Deep Brain Stimulation Preparing for Lead Implantation 
Deep Brain Stimulation  

Frequently Asked Questions about Deep Brain Stimulation (DBS)

What improvements in dystonia can I expect?

Not all children with primary dystonia respond to DBS, but for those most suited to DBS, the therapy can reduce symptoms by 60 to 90 percent. Many children will have a noticeable, sometimes dramatic improvement in function, quality of life and joint deformity. Occasionally, a child who has been wheelchair-bound may recover the ability to walk. Improvement isn’t immediate, though—it typically takes 6 to 12 months to see a substantial difference.

It’s important to note that DBS is not a cure, and abnormal movements will return when the system is turned off. This is true for all treatments for dystonia, not just DBS.

Who is most likely to benefit from DBS?

Under FDA criteria, DBS is indicated for children 7 or older. Children whose primary dystonia affects the whole body and is not controlled well by medications are the best candidates for DBS therapy. DBS can be used for generalized dystonia, hemidystonia (affecting one side of the body), segmental dystonia (affecting two adjacent parts of the body) and cervical dystonia (affecting the neck muscles).

The children who do best with DBS tend to be younger and to start therapy before the symptoms cause permanent physical damage, such as joints that are fixed in place. At Boston Children’s, children with primary dystonia are carefully evaluated by movement disorder neurologist Jeff Waugh, MD, PhD, and neurosurgeon Scellig Stone, MD, PhD, to determine whether DBS might be of benefit. Each child is further evaluated with an MRI of the brain and neuropsychology testing. Our team then meets to confirm that surgery is appropriate and to discuss its optimal timing.

What other options are there for treating dystonia?

Currently available treatments for dystonia include physical therapy, oral medications, botulinum toxin (Botox) injections to affected muscles and neurosurgery. These treatments alleviate symptoms, but none provide a cure. Botox works best for dystonia that affects a single area or only a few body parts but is insufficient for dystonias that are generalized throughout the body. There are other drugs with a body-wide effect, such as baclofen, a muscle relaxant, and trihexyphenidyl (Artane), which can relieve stiffness, tremors and spasms. However, these drugs do not benefit all children and can have unwanted side effects.

What does deep brain stimulation involve?

DBS therapy requires surgery to implant the neurostimulator, the leads and the connecting wires (known as extensions). The surgery typically lasts several hours, while the child is asleep under general anesthesia, and requires a hospital stay.

The leads are inserted first, through a small opening in the skull, to a precisely targeted site within the brain.

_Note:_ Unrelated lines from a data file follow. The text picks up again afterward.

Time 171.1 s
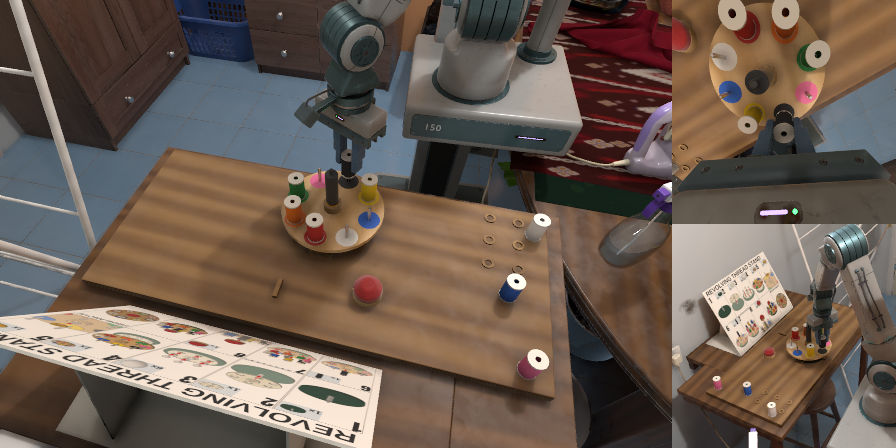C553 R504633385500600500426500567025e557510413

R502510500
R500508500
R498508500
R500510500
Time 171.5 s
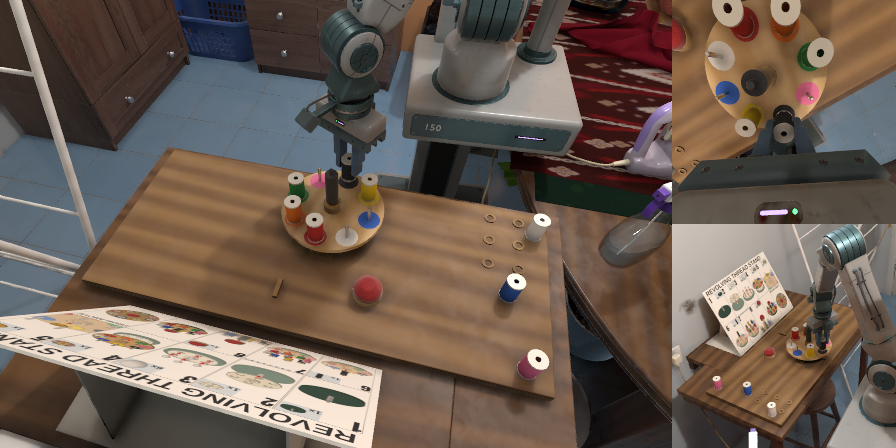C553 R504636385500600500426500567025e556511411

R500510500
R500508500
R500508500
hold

Usually, the extensions and neurostimulator are implanted and connected during the same procedure (in rare cases, the extensions and the neurostimulator are implanted and connected in a separate operation.)  

The neurostimulator usually isn’t turned on until the child has healed from the operation, typically four weeks after surgery. Once the device goes “live,” the settings will need to be tailored to each child. There is no “cookbook” for how DBS should be programmed, and every person’s ideal settings are different. This requires several follow-up visits—at first, every month after surgery, then every few months once the best settings have been determined.

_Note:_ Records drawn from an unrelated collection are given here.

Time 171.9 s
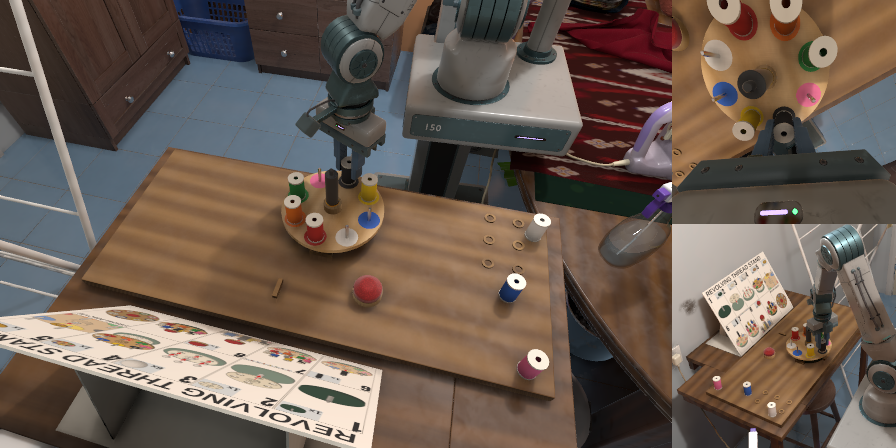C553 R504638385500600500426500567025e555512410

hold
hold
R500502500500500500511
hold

The neurostimulator will need to be replaced every few years when its battery starts to run low. This is usually a minor outpatient operation. A rechargeable battery can be used in certain cases to lengthen battery life. The final DBS settings  determine how much power output is needed and how long the battery will last.

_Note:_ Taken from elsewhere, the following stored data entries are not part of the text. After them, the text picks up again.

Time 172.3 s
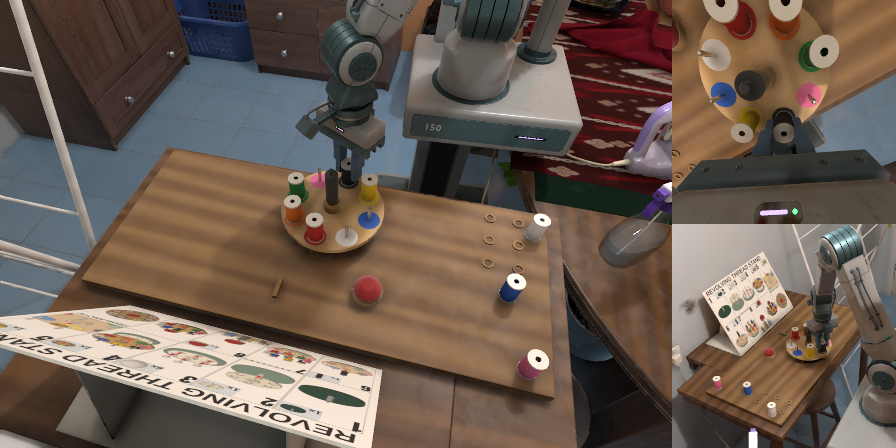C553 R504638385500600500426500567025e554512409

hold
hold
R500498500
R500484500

Children with DBS systems need to follow some specific precautions; for example, they cannot have normal MRI scans, and there are situations in which the stimulator will need to be turned off. Your neurologist and neurosurgeon will review all these precautions with you.

As with any brain surgery and medical treatment, there are some risks to consider with DBS therapy. Your care team will discuss possible surgical complications and therapy side effects with you.